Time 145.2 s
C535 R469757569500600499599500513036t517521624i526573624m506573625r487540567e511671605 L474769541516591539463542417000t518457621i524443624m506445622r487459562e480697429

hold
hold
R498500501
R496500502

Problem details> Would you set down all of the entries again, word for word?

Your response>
Time 145.2 s
C535 R469757569500600499599500513036t517521624i526573624m506573625r487540567e511671605 L474769541516591539463542417000t518457621i524443624m506445622r487459562e480697429

hold
hold
R498500501
R496500502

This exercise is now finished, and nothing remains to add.